Why unions are failing their members

March 3, 1993
Issue 

By Peter Boyle

On the eve of the Kennett government's Employee Relations Act coming into operation in Victoria, there is hardly a union official in the state who is prepared to say in public what most rank and file unionists know: that the official leaders of the union movement have pulled back from an effective industrial and community campaign against the act because of their loyalty to a Labor Party desperately seeking re-election.

Victorian Trades Hall Council industrial officer Brian Boyd admitted in January — in a narrowly circulated discussion paper — that ALP pressure had "undermined" the campaign, but he has since been silent. VTHC secretary John Halfpenny admitted the ALP's restraining influence when he told the media on February 24 that the campaign could expand if the Coalition won the federal election.

This is only the latest example of the terrible price the union movement is paying for its affiliation to and domination by the ALP. There is a long list of struggles sacrificed in the last decade in the name of keeping Labor politicians in office, extending from the 1985 SEQEB dispute in Queensland to the campaign against the NSW Greiner government's attack on workers' rights and schools to last year's APPM dispute in Tasmania.

In each case, union officials restrained an angry and militant rank and file, prevented sustained mass united action and finally demoralised workers into accepting significant defeats.

Since 1983, through the ALP-ACTU Accord, most unions have been transformed into extensions of increasingly right-wing ALP governments. Union officials have taken up the role of policing their own ranks, restraining wages, trading off conditions and sacrificing jobs.
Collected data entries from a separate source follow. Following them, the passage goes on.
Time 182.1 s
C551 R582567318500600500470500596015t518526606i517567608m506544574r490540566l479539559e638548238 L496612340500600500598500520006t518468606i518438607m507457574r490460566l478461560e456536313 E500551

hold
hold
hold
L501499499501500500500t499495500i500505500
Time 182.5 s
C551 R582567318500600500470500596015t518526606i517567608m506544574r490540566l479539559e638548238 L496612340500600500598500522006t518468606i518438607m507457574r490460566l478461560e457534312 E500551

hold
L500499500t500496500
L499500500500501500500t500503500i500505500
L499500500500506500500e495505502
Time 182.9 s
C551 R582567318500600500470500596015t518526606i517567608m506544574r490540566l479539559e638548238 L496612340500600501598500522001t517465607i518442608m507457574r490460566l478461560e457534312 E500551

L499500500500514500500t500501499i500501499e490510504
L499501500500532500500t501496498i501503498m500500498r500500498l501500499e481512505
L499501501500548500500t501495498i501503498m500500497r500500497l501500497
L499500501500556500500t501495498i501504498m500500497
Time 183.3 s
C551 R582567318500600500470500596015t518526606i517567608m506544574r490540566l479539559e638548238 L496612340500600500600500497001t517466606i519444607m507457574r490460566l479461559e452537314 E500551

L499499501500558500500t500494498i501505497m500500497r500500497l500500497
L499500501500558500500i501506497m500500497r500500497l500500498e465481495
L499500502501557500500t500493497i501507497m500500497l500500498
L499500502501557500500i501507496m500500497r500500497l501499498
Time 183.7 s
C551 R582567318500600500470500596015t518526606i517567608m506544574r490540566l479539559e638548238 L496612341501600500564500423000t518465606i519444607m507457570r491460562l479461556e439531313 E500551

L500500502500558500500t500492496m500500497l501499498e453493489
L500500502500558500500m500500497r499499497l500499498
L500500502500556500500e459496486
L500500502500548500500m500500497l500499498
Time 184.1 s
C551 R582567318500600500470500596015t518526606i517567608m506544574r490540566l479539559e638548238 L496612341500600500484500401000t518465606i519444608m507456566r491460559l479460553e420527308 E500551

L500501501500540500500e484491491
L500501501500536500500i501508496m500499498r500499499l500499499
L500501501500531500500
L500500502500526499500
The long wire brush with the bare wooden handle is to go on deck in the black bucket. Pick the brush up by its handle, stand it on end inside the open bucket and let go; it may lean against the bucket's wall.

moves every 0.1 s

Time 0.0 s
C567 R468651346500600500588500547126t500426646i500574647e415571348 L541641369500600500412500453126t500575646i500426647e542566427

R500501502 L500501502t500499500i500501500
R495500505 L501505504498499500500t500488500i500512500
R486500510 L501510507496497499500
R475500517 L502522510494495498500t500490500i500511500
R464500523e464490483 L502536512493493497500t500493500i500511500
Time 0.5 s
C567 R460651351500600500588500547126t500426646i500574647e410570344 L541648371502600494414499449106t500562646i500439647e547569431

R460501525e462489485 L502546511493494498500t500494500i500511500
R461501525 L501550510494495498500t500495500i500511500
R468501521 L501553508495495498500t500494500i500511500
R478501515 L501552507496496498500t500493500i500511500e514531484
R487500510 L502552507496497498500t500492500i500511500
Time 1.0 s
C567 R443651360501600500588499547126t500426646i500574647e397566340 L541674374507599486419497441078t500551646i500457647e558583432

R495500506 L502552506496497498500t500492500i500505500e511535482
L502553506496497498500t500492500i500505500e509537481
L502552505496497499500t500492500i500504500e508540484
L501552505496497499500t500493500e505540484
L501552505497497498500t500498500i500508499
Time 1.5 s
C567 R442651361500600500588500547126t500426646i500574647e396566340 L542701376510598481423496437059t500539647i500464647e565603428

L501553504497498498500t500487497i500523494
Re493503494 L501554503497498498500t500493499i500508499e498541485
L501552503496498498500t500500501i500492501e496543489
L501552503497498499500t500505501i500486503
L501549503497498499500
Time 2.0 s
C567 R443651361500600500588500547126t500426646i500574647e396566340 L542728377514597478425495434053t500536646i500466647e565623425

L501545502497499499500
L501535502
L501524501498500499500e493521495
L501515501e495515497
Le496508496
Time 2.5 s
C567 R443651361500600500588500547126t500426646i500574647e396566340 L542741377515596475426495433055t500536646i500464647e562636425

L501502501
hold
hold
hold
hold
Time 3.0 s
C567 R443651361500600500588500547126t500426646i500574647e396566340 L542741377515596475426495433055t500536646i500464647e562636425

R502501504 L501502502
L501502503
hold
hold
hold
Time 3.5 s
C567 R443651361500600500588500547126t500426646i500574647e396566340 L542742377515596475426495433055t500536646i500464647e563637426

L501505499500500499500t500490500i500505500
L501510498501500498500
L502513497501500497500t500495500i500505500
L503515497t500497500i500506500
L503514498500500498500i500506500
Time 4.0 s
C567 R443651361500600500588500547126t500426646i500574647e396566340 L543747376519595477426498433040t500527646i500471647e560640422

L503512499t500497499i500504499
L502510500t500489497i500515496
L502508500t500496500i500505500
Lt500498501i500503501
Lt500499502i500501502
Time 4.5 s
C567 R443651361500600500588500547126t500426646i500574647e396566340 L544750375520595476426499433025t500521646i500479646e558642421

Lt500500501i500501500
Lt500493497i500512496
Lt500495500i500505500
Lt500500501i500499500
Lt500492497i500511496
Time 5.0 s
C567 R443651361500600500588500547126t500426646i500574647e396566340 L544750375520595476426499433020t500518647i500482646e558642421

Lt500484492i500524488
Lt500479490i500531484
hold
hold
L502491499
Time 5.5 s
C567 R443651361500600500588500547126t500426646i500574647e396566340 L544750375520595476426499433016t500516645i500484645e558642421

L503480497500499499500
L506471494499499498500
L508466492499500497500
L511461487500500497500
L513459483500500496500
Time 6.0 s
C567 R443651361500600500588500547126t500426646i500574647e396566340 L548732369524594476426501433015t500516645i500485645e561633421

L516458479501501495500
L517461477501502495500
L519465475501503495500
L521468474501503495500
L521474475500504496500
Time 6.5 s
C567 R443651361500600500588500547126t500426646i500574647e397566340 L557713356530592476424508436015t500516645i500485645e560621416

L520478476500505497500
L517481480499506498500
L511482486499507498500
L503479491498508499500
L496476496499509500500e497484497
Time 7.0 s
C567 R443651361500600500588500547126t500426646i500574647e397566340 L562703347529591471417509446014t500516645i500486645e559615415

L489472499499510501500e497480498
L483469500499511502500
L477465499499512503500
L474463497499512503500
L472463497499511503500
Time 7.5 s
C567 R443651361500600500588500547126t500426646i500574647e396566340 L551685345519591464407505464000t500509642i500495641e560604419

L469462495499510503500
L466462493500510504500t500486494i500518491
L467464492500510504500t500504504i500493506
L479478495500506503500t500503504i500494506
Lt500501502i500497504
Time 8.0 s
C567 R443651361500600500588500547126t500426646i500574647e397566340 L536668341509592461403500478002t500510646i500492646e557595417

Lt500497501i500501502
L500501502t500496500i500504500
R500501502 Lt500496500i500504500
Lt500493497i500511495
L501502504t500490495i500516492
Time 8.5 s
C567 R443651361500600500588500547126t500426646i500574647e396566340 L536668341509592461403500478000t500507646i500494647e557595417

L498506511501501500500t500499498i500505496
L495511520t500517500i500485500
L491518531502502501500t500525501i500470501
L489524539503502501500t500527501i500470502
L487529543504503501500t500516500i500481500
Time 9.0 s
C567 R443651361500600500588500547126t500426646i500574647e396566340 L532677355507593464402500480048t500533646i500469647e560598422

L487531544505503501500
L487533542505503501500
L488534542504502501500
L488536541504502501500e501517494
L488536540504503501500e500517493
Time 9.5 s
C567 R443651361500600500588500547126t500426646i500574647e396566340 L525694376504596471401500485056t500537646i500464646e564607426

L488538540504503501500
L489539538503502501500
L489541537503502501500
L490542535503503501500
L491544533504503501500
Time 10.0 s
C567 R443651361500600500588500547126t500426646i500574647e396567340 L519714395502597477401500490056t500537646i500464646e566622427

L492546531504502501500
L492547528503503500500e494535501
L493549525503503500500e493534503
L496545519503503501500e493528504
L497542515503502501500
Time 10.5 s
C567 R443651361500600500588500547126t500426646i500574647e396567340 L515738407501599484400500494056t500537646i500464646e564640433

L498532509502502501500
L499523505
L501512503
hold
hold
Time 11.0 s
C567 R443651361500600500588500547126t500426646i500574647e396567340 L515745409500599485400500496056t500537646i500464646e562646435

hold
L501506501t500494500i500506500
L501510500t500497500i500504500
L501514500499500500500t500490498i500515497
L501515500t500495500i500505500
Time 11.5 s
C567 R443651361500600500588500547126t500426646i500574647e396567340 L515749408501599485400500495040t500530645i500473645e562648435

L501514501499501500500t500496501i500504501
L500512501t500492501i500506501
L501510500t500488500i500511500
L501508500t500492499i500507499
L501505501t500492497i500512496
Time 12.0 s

When a few unions sought to challenge the Accord, as did the Builders Labourers' Federation and airline pilots, other unions (some even calling themselves "left") moved in to break these struggles by collaborating in vicious police repression against these "rogue unions" and by organising scabbing and membership poaching.

The negative effect of the Accord is often measured in terms of wages — in the last 10 years the real award wage rate has been cut by between 17% and 30% — but the worst effect has been the erosion of workers' power to stand up to their employers.

This erosion has come about through the destruction of the once traditional union principle of solidarity ("the struggle of one is the struggle of all"), through the loss of militant tradition and experience in the movement and through the marked decline in union membership.

Union solidarity has been outlawed through Sections 45D & E of the Trade Practices Act and through High Court support for the employers' right to sue unions and individuals for crippling damages arising out of industrial action. The International Labour Organisation has complained that there is no right to strike in Australia, yet the federal Labor government has done nothing to restore the workers' rights it nominally supports in its official policy.

The practice of ALP-aligned union leaderships has been divide and rule. Combined with the drive to forcibly amalgamate unions into a few tame super unions, the rank and file have been taught to distrust other unions. Workers in a dispute know that they cannot count on the solidarity of other unions.

In Victoria the loss of a militant tradition was obvious even in the half-hearted attempt at a campaign against Kennett's attacks — in the organisational bumbling by officials on November 10 and in the pathetic "national day of action" on November 30. But the problem extends beyond top officials, to the shop floor delegates and shop stewards and rank and file members. Many people simply did not know how to organise a strike.

And is this so surprising after a decade of record industrial peace enforced through the Accord? A 1991 survey by the federal Department of Industrial Relations showed that in 72% of workplaces, employees had never taken industrial action. In a further 10% of workplaces, no industrial action had been taken for the previous two years. A 1992 Saulwick Age Poll found that three out of 10 unionists were sceptical about the value of their unions.

Figures released on February 25 by the Australian Bureau of Statistics show that the unionisation rate dropped from 45.6% to 40% between August 1986 and August 1992. At the beginning of the 1980s it was 51%. The main reason cited by the bureau was "changing work patterns", i.e. the increasing percentage of casual and part-time workers. But this shift is a direct result of ALP policy, implemented with the collusion of the ACTU. It has also contributed to the rise of the "new poor".

Despite the record of ALP governments, most union leaderships are campaigning uncritically for the re-election of the Keating government on March 13. This is much more than the recognition that a Labor government would be a lesser evil than a Coalition

government. Their uncritical stance towards Labor's unashamedly right-wing and "economic rationalist" politics and their unwillingness to help build a political alternative to the major parties indicate a willingness to continue helping the ALP run the country for big business.

While that subservience to the ALP remains, unions will go on failing their members — and therefore losing them.